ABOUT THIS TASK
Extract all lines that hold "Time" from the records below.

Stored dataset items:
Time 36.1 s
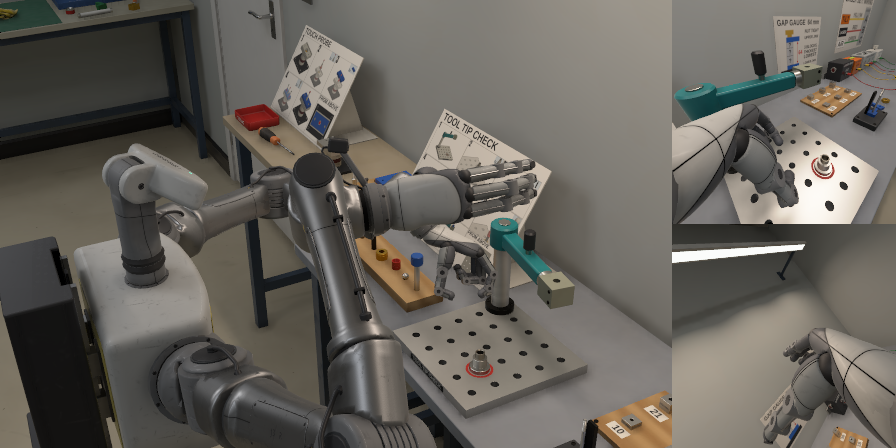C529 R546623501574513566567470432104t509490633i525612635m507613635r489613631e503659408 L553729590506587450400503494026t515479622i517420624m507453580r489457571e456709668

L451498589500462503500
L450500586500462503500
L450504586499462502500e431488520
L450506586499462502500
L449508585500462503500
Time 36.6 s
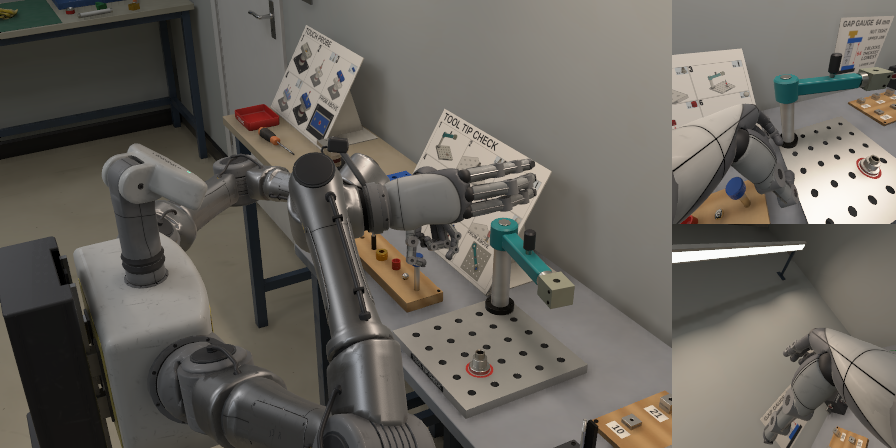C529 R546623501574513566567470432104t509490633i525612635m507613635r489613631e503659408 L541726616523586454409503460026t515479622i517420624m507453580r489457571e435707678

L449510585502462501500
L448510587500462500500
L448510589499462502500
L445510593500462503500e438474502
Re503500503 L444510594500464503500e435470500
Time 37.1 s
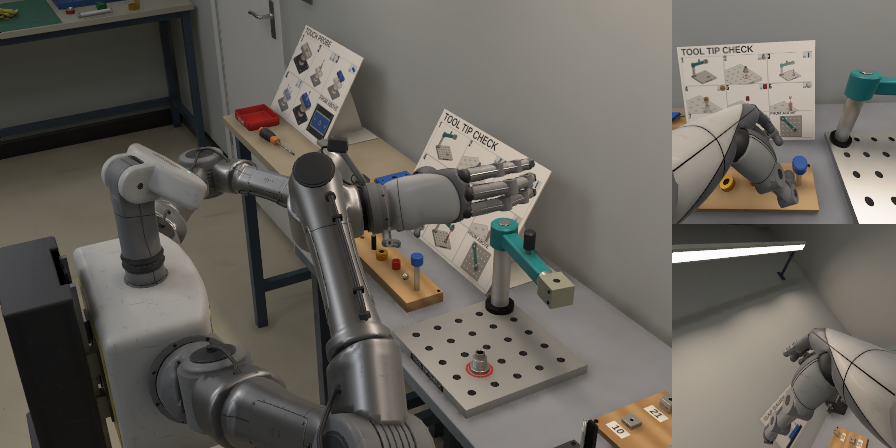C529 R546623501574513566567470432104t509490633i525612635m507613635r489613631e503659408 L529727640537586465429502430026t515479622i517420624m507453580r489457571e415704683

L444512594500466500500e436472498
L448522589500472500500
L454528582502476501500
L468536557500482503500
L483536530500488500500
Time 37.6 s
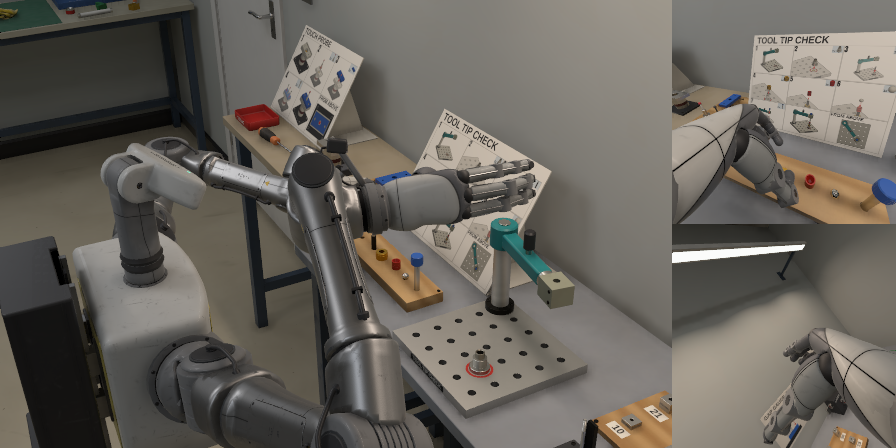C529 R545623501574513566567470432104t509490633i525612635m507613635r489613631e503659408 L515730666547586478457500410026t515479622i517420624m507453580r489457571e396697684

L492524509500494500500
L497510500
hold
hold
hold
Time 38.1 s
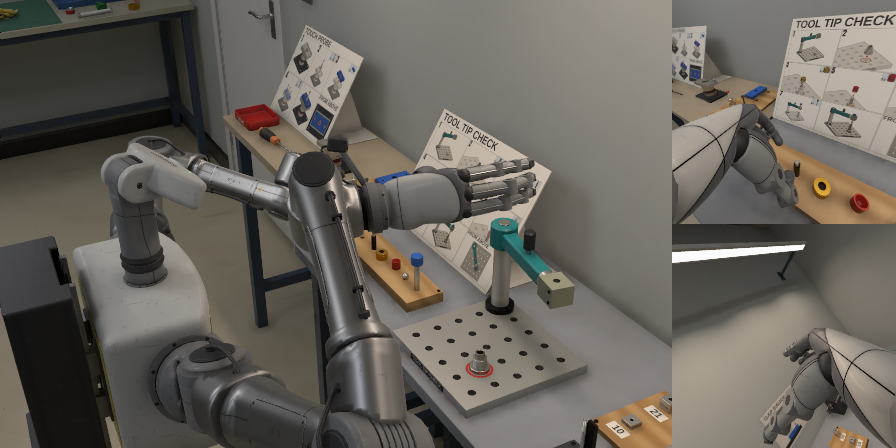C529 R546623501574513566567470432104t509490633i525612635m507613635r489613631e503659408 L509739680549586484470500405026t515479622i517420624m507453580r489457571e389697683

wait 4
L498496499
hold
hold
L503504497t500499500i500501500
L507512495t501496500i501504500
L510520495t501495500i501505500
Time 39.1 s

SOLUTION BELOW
Time 36.1 s
Time 36.6 s
Time 37.1 s
Time 37.6 s
Time 38.1 s
Time 39.1 s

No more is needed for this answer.